1. Test our your soldering techniques on some wire or components you won't need before jumping into soldering the crucial parts.

2. Cut the Neopixels in the middle of the three copper oblongs. These are what you'll be soldering to. I cut too much on one side on the first cut, so I had toss that LED and adjust my code for 59 pixels instead of 60.

You should end up with 6 equal strips of neopixels.

1. I plotted out where I wanted my LED strips to go using pins. Mark where the top and bottom of the LEDs will be, as this is where your wires will go.

1. I drilled holes on the top and bottom of the front panel of the hat. This is where the wires will thread through, and also helps secure the LEDs in place.

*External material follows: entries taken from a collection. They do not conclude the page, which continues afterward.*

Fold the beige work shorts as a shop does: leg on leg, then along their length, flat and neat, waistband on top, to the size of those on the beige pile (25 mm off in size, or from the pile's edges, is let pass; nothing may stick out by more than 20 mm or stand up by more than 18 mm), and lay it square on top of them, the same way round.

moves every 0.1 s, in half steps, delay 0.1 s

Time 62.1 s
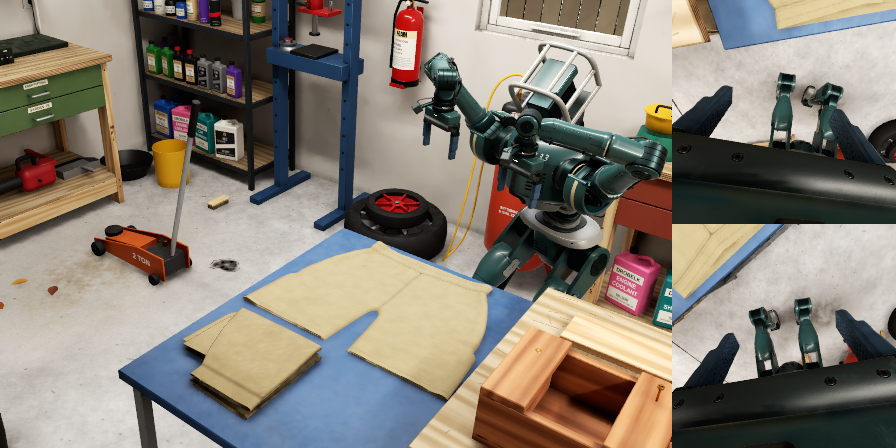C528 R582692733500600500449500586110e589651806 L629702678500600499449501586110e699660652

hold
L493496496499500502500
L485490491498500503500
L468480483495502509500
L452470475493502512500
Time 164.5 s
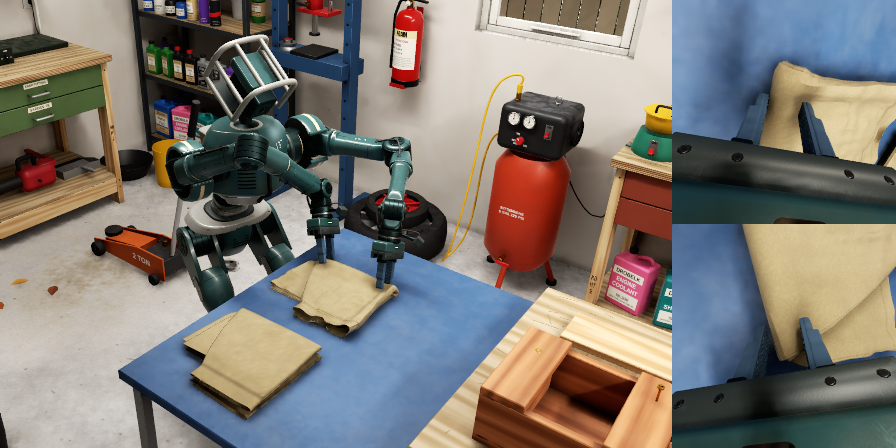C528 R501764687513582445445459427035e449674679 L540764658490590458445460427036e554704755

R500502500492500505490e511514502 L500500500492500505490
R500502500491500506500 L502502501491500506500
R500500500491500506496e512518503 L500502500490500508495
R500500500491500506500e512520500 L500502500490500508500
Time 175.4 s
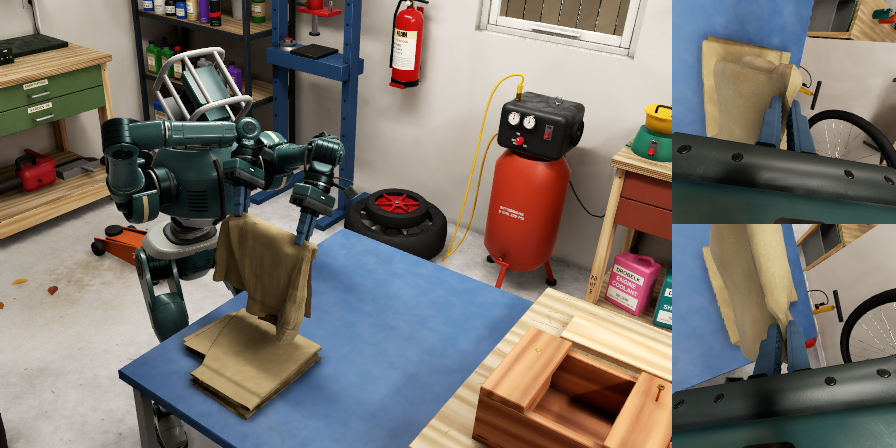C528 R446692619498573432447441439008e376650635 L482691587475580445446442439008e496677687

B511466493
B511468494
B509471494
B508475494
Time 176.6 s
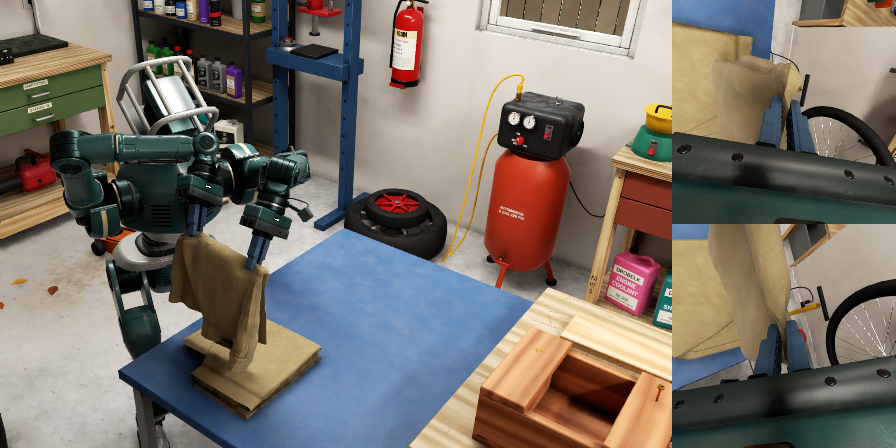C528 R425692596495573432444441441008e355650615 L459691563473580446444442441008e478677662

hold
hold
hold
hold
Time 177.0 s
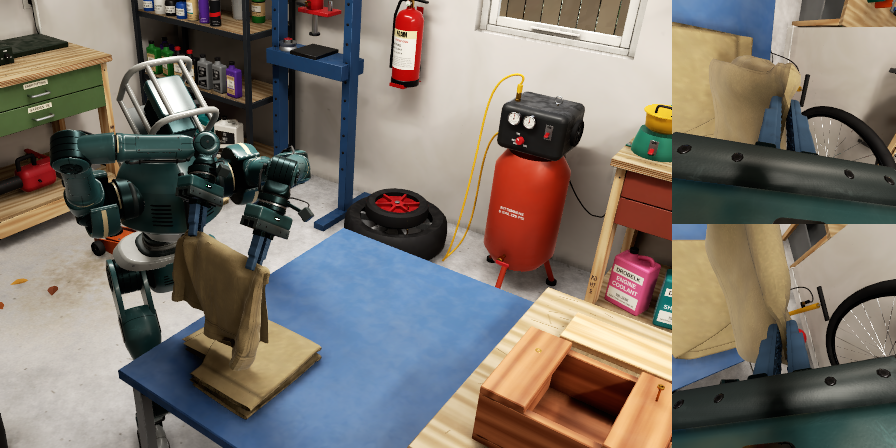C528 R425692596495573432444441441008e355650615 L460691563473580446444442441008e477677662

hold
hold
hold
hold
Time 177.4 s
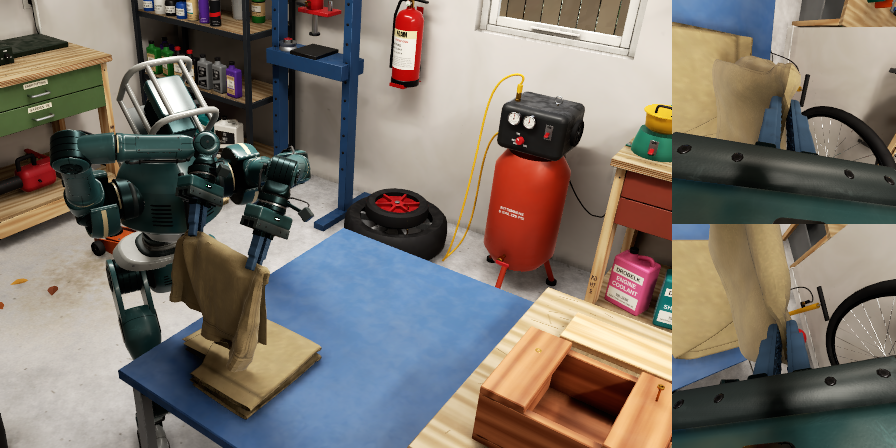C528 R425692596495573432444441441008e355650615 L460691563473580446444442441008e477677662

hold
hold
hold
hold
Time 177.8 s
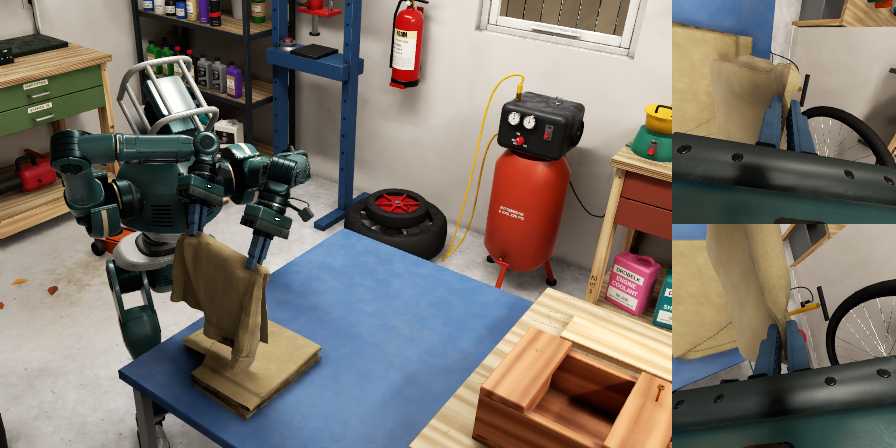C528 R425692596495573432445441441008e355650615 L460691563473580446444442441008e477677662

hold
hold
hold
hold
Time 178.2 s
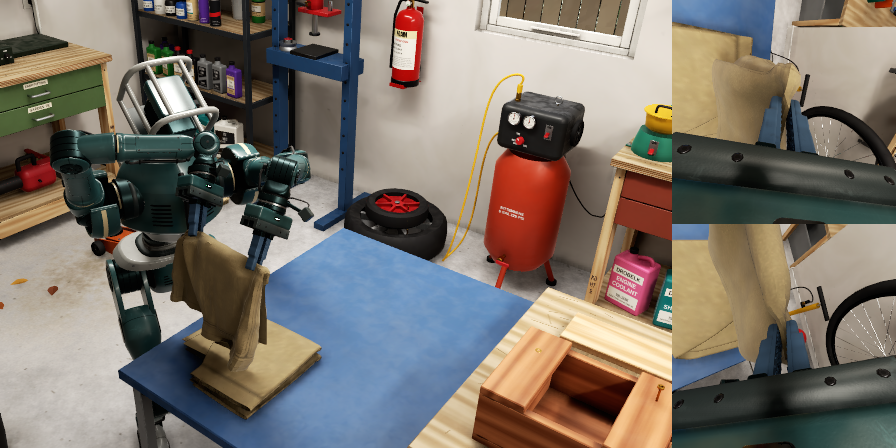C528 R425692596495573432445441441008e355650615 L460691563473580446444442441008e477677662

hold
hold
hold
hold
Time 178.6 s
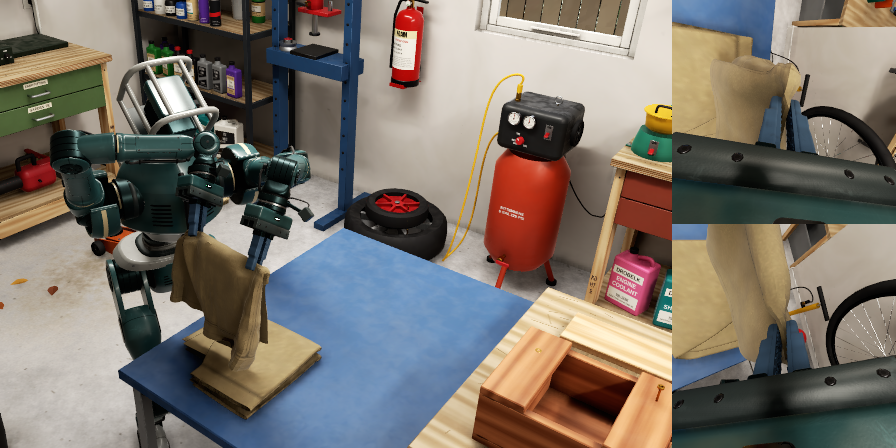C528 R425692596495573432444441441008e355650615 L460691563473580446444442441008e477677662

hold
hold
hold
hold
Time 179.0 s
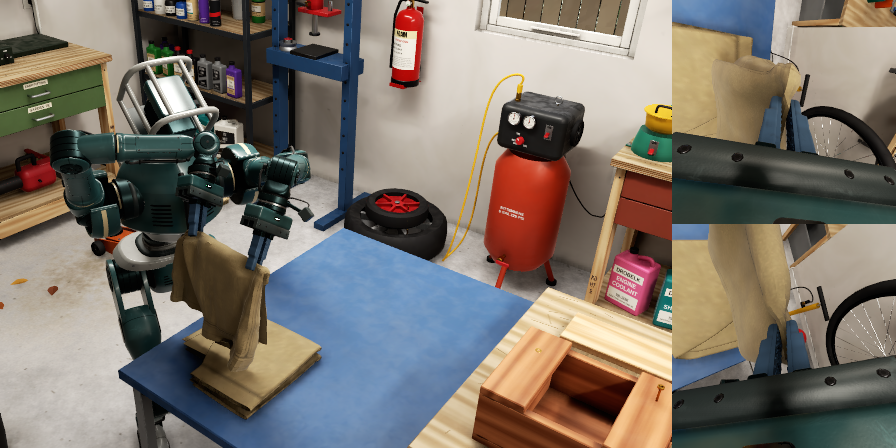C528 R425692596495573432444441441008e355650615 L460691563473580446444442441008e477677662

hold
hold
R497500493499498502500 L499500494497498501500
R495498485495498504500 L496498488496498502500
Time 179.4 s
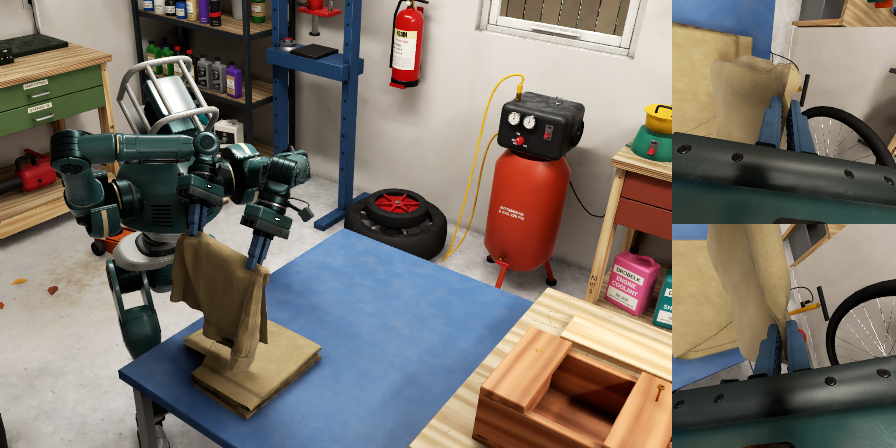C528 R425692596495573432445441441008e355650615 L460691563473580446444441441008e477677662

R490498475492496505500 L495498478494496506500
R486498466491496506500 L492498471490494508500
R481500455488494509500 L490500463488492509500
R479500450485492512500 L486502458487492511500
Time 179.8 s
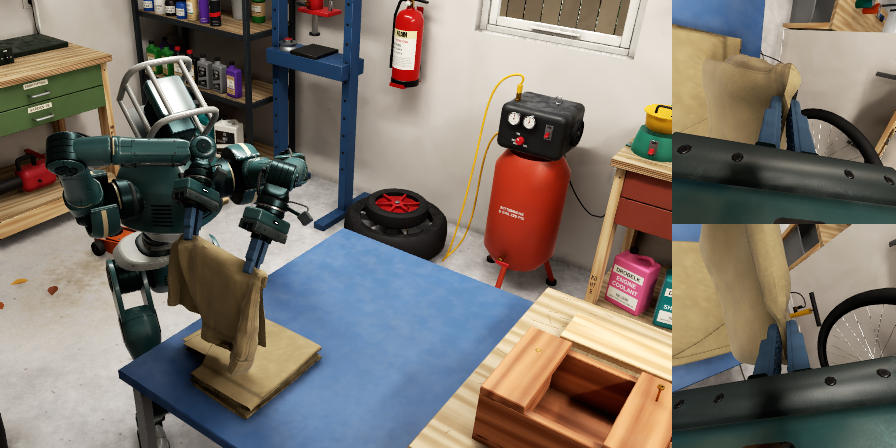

2. Solder the wires onto the Blend Micro. Black wires into the GND holes, red wire into the V33 hole, and green wire into pin 8.

1. Use wire stripper to strip a portion of your wires. Tin the ends of the wires so it'll be easier to solder the wires to the LEDs. Also tin the copper strips on the ends of the LEDs, making sure to keep the strips separate.

1. Make sure the wires you cut are long enough to go through your holes by pushing them into the holes. Put the wires into the holes using a snake-like pattern. I used clips to secure the wires so they didn't fall out of the holes.

1. The next step is soldering your pieces together. I soldered bits at a time, and when I got the battery pack soldered to the arduino I checked to make sure it was getting power using the volt meter. When you are doing this, make sure any stray ground and power cords are not touching each other! Then when I soldered the first set of LEDs, I downloaded the strandtest that comes with the neopixel example library, and powered on the LEDs. You should see them light up, and if not check your connections before moving on. Troubleshooting: If you've checked your connections and still have no LEDs lit, load the blink test and make sure the onboard LED on the arduino is blinking. You can find this in file -> examples -> 01. basics -> blink

2. I repeat the process of soldering a new LED strand, and then turning power on to see if the LEDs are properly connected.

3. When you are finished and have tested all LEDs, use shrink wrap or electrical tape to protect yourself from any exposed wires. This will also help decrease oxidation of the wires, which will make your project last longer.

4. Optional: Make a housing at the top of the hat to protect your wires from detaching to components. I used cardboard and rubber bands. This would be a perfect time to use a circuit board, but I was running short on time.

5. Trace around your hat onto a piece of cardboard to make your secret hatch. Cut around this, only slightly larger than your tracing.

6. Hot glue a piece of fabric to the cardboard to make it look a little better.

7. Drill a hole on one side of the cardboard/fabric, and place a piece of yarn/twist tie/cut rubber band as a holder to open/close it.

8. My top hat was to large for me, so I added some padding around the bottom.

• Load up your programs, type in the filename of your sound file and enjoy!